Furono due finali tarantiniane. Profondamente Pulp fiction per Lazio e Parma che a metà partita le avevano perse e poi rimontarono come Bruce Willis alias Buch su tutti i suoi avversari. La Lazio perdeva davanti a 64.000 aficionados imbandierati con i colori della storia. Il liberiano Weah ( all’andata ) e Albertini su punizione al ritorno avevano portato il Milan sul 2-0, sembrava finita. E invece Gottardi, Jugovic e Nesta ribaltarono la partita portando in trionfo la Lazio per la seconda volta dopo il primo titolo di quarantanni prima.

La finale del 1992 tra Maxicono Parma e Mediolanum Milano fu invece un anticipo di Hateful Eight, un classico western del tutti contro tutti. Il Parma si ritrovava di fronte in un sol colpo tre assi che avevano contribuito al grande slam del ’90, l’obice Andrea Zorzi, il muratore Claudio Galli e la mente strategica l’americano Jeff Stork campione olimpico. Un grande Milan completato da Lucchetta e Franco Bertoli mano di pietra.

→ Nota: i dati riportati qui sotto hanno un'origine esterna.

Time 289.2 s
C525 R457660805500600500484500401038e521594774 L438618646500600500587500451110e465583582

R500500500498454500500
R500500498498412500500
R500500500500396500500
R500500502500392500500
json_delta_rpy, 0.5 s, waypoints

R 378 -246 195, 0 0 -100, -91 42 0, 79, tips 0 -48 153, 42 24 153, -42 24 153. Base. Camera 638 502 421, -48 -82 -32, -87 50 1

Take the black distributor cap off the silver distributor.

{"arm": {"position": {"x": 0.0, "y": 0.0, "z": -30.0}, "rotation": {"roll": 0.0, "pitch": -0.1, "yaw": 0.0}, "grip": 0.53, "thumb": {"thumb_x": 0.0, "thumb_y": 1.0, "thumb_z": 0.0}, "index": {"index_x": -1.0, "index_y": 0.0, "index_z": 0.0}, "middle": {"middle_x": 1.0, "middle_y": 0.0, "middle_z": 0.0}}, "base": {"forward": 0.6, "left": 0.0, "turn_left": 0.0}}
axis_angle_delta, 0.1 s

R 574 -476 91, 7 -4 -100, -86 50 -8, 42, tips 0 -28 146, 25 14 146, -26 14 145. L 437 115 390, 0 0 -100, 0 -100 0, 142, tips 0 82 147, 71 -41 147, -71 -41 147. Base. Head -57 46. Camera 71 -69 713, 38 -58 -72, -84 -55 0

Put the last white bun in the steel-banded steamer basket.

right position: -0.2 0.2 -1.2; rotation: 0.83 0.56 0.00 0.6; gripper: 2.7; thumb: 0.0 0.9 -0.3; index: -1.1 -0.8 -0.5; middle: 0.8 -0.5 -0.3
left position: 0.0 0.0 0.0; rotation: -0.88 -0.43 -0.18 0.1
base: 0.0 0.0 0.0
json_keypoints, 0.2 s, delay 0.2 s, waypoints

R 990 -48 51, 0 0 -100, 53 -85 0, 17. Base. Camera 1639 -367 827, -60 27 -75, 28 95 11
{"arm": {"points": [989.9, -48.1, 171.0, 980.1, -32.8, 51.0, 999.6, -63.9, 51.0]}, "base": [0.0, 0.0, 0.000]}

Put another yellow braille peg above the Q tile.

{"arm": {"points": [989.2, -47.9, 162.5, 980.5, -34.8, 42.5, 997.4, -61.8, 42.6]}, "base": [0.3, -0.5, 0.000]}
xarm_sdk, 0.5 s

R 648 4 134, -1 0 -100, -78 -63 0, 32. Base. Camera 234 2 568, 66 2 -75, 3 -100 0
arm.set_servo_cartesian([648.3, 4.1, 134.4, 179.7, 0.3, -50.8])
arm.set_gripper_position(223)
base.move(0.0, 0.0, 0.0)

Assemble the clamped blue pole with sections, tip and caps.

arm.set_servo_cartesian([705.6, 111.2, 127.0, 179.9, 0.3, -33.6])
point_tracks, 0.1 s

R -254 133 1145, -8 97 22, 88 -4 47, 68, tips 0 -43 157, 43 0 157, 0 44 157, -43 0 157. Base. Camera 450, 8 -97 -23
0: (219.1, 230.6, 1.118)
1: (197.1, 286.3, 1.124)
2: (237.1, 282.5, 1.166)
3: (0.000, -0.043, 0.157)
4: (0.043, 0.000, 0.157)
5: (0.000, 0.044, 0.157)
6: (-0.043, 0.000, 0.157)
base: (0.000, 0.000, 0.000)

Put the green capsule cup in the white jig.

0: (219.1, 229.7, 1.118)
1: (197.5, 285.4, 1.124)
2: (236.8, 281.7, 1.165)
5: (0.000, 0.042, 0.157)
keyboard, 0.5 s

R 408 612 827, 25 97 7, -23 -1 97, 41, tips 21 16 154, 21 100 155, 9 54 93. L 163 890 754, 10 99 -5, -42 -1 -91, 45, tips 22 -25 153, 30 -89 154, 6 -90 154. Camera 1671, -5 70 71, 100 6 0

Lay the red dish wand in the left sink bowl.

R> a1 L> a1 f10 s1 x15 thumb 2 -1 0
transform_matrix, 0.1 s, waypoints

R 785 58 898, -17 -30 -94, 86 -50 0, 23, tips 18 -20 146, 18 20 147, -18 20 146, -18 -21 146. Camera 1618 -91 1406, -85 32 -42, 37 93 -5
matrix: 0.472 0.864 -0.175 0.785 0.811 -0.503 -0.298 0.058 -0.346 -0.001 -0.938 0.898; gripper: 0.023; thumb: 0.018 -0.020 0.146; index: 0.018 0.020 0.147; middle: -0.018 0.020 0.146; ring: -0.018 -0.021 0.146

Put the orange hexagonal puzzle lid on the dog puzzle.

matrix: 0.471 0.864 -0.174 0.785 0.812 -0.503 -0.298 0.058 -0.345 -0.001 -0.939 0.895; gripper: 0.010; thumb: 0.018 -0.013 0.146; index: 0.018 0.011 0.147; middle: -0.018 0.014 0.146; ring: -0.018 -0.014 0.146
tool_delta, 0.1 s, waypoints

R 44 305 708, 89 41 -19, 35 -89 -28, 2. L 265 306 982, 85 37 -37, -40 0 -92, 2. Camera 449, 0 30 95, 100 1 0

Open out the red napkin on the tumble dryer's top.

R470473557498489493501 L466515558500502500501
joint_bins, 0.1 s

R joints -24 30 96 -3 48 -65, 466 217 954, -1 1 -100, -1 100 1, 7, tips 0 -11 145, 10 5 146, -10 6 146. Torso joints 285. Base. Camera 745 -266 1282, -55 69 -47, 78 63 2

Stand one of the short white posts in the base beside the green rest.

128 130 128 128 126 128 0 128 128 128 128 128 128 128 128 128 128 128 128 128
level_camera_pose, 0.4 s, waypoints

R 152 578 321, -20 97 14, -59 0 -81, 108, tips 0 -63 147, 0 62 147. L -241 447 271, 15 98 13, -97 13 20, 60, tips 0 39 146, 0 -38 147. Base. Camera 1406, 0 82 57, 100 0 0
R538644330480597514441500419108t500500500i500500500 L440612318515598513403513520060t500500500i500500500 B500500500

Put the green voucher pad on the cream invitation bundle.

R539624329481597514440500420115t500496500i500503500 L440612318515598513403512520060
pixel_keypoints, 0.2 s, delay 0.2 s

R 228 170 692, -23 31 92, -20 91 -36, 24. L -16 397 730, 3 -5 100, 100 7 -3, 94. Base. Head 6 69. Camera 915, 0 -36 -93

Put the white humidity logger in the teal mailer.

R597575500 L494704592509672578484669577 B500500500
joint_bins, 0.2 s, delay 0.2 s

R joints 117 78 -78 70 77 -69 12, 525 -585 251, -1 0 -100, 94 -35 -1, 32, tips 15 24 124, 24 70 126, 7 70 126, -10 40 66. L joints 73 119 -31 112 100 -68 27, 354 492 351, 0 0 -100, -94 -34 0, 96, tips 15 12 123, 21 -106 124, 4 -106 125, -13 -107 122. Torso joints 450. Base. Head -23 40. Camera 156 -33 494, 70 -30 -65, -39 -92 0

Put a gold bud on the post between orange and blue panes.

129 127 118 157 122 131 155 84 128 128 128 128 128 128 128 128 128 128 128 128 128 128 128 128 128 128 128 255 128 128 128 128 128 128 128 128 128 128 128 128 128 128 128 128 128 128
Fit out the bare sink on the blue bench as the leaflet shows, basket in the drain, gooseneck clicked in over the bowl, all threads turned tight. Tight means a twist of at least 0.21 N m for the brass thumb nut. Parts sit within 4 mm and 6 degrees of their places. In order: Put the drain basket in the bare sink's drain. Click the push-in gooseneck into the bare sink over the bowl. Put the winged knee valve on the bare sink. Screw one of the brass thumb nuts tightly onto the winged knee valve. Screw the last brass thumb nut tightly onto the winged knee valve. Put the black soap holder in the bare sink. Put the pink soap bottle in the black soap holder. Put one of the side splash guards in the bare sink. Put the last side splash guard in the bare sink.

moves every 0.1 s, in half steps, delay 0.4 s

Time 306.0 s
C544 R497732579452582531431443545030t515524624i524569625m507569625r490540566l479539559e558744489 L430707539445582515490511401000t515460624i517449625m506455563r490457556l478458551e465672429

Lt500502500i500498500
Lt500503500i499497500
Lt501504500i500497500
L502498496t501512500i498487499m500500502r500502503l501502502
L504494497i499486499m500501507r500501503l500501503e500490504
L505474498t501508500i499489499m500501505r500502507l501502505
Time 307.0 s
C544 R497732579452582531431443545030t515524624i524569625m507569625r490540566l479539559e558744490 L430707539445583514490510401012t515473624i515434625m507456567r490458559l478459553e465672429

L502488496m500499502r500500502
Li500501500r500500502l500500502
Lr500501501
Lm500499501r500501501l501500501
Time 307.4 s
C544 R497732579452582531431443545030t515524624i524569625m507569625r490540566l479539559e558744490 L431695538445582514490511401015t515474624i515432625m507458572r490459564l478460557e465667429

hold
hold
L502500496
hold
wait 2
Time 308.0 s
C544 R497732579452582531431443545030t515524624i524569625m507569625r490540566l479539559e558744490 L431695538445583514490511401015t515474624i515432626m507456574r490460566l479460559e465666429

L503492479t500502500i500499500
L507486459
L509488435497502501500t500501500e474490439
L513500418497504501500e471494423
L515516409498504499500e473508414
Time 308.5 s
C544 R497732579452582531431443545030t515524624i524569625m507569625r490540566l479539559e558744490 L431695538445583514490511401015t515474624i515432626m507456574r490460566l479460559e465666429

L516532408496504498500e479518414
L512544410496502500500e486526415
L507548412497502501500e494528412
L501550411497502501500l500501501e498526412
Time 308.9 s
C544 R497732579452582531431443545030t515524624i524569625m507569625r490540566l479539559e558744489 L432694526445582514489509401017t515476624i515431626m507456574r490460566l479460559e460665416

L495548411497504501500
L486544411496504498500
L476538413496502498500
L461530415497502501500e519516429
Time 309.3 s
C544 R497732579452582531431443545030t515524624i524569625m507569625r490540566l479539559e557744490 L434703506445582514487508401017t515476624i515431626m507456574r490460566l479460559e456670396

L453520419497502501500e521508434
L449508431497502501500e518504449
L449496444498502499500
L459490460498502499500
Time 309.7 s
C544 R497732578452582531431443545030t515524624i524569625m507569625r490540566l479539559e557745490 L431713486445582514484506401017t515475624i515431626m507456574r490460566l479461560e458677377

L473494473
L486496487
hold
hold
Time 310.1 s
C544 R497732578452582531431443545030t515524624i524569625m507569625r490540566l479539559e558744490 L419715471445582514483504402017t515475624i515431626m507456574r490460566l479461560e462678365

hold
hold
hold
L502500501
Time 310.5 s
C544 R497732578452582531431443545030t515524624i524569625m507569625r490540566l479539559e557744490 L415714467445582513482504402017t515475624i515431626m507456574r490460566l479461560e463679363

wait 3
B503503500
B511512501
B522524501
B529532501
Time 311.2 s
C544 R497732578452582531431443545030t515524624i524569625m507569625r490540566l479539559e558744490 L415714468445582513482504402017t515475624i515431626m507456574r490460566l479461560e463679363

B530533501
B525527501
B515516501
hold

Pronti via e il Milan vola 2 set a 0, sembrano i gol di Weah e Albertini. Ma la Maxi rimonta sospinta da Blangè, Carlao i Gottardi e gli Jugovic di Parma. Quando la squadra vince il quarto set 16-14 è come se segnasse il rigore del 2-1 laziale, poi l’apoteosi al tie break e il quindicesimo punto sembra il gol di Nesta sotto porta.

In due finali con la stessa squadra avversaria sta tutta la similitudine tra Lazio e Parma, due formazioni fatte per navigare sicure in coppa Italia. Identiche nell’affrontare e battere grandi rivali nei turni preliminari, dal Napoli, al Torino, dall’Atalanta alla Tarantini Bologna o al Vianello Pescara. Identiche nel schierare giocatori di grinta e sostanza come Carlao e Passani, i Gottardi e i Leiva della Lazio tricolore. Identiche nel battere in finale un grande brasiliano, Ronaldo nel 2000 e Tande nel 1992. Simili nel vincere all’ultimo tuffo, i rigori di Lazio – Sampdoria del 2009 e i quinti set delle tante sfide Parma – Modena.

Il Parma pallavolo oggi non esiste più, mentre la Lazio continua il suo cammino sportivo con la vestigia di un’altra coppa nelle mani. Ancorata al suo mese delle vittorie storiche maggio, vola un’aquila nel cielo.